4 firm ‘Cling type’ Peaches
1/2 cup Balsamic vinegar
1/4 cup brown sugar
1/4 tsp. Whole Cloves
Juice of 1 lemon
1/4 teaspoon freshly ground black pepper
- Remove the skin from the Peaches following the directions below:
- a. Make a crosswise cut in the stem end, and then submerge the Peach in boiling water for 2 minutes. (The firmer the peach the longer this will take)
- b. Remove from the boiling water with a slotted spoon and place in ice water.
- c. Using a small paring knife, pull the skin from the Peach, starting at the crosswise cut previously made.
- d. Or use a vegetable peeler with a serrated blade.
2. Halve the peaches, remove pits. Drizzle with about 2 teaspoons of the lemon juice. Cover with plastic wrap and set aside.

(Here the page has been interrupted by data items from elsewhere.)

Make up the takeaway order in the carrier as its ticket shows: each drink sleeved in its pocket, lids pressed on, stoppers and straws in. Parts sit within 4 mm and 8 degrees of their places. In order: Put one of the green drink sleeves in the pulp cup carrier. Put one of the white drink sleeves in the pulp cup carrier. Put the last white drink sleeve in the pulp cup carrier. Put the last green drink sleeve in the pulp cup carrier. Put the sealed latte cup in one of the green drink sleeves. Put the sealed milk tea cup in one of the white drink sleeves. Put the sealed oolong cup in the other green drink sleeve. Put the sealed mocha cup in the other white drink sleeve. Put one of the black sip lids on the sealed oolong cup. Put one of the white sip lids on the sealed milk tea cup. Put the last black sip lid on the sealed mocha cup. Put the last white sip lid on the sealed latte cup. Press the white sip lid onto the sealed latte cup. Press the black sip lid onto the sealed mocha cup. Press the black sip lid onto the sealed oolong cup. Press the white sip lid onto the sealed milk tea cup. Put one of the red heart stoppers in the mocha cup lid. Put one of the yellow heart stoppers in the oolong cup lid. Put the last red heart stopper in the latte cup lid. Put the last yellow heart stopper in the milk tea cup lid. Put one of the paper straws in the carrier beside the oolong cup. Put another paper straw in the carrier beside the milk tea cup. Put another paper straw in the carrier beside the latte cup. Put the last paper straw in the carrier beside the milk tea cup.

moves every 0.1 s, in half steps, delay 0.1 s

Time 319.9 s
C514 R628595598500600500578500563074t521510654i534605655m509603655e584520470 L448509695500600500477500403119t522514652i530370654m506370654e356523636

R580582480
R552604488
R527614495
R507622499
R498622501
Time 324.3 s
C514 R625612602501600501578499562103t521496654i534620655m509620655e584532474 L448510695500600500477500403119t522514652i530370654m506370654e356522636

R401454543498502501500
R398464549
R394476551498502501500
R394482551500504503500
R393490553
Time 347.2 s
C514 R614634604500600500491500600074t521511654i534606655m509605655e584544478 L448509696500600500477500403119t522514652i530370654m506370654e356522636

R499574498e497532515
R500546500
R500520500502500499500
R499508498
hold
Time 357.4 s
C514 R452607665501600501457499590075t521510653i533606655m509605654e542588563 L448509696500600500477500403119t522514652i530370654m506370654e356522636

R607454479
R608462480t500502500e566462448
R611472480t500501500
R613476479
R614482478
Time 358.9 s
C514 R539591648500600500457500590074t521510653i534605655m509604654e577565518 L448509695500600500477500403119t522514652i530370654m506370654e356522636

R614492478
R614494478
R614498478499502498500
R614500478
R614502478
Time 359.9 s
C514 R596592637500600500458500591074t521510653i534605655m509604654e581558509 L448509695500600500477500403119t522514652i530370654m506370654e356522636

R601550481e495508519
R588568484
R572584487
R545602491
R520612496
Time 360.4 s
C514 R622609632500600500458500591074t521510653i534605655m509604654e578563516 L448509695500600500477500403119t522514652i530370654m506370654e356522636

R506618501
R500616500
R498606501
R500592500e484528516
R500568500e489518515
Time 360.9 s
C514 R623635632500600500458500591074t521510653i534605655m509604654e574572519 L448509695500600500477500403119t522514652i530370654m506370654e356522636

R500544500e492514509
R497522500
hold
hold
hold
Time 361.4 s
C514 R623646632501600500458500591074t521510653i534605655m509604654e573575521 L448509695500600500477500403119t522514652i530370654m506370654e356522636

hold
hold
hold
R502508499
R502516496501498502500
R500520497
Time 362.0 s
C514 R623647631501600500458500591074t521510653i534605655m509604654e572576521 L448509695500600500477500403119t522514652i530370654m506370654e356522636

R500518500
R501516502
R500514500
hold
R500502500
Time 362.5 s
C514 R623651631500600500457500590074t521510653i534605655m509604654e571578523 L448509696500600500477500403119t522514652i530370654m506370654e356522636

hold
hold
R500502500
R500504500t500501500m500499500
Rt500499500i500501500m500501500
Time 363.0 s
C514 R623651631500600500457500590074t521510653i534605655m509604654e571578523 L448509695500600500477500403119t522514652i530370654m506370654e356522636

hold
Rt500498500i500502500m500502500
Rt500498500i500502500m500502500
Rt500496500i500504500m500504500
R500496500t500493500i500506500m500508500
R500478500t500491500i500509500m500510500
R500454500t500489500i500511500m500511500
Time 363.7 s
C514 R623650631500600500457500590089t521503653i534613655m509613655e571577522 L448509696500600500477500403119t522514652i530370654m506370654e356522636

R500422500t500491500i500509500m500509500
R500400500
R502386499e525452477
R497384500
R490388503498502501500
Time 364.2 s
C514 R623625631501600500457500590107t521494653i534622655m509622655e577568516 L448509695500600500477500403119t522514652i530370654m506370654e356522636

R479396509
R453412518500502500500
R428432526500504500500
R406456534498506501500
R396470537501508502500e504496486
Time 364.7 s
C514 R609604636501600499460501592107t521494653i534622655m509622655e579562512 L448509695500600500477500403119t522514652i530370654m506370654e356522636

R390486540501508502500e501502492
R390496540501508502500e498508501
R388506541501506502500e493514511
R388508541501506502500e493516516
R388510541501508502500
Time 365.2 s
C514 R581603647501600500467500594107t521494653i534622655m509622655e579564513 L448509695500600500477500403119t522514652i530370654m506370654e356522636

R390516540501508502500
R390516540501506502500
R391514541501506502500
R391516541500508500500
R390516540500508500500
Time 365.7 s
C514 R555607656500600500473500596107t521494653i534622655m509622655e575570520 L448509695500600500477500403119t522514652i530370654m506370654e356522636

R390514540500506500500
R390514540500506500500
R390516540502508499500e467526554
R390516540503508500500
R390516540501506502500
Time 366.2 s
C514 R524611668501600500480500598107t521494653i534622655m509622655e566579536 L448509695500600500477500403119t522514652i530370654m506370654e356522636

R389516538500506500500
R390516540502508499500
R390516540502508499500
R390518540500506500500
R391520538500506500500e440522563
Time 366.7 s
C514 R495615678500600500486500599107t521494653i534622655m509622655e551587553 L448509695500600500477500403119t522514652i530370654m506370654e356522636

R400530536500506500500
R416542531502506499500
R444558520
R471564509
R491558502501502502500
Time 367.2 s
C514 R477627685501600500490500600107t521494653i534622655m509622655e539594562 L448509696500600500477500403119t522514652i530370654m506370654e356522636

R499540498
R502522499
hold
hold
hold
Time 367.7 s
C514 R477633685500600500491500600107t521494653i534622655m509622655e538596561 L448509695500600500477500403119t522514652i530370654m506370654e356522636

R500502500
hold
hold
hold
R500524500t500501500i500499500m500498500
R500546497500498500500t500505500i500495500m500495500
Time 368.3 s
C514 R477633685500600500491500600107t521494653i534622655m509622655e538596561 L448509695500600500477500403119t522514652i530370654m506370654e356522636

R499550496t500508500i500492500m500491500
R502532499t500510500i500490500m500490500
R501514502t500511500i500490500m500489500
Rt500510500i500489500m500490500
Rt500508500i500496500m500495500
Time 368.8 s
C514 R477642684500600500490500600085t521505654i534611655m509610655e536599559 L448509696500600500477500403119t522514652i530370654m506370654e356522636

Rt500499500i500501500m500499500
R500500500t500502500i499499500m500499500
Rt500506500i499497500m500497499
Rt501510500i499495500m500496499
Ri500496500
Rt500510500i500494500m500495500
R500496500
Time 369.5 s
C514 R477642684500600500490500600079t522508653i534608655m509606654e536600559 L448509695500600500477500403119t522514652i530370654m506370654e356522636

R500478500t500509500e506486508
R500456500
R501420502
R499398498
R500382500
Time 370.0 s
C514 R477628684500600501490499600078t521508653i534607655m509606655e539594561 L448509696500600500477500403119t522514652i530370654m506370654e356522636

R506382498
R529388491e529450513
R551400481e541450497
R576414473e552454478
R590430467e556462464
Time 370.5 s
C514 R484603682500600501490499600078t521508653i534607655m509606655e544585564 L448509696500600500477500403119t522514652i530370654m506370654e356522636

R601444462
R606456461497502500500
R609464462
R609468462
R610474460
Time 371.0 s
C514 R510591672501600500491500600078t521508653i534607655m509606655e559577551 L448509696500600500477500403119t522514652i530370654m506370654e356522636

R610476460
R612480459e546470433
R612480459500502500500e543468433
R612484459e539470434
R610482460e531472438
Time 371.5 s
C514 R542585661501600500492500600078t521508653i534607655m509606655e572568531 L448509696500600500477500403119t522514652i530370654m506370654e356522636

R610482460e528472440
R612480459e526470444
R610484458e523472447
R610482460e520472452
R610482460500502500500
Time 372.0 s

3. In a small saucepan, combine Vinegar, Brown Sugar, Cloves, remaining Lemon Juice and Black Pepper. Boil until reduced
by about 1/2.
4. Place peaches cut-side down on a hot lightly oiled grill. Cover and cook for about 2 minutes, or until there are grill marks. Turn over and baste the cut sides with the vinegar mixture. Cover the grill and cook for 2-3 more minutes, or until softened.